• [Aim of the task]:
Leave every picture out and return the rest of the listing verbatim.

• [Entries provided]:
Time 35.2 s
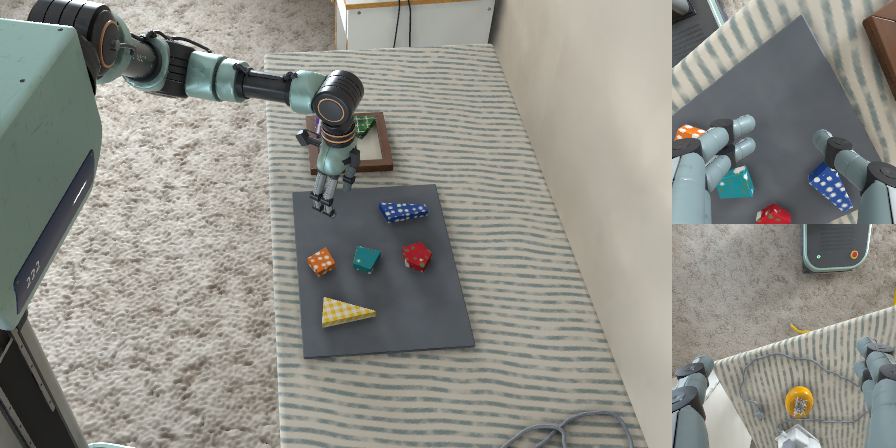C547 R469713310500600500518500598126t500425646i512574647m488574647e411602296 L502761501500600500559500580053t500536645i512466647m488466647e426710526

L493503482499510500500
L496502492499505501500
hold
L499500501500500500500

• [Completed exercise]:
Time 35.2 s
C547 R469713310500600500518500598126t500425646i512574647m488574647e411602296 L502761501500600500559500580053t500536645i512466647m488466647e426710526

L493503482499510500500
L496502492499505501500
hold
L499500501500500500500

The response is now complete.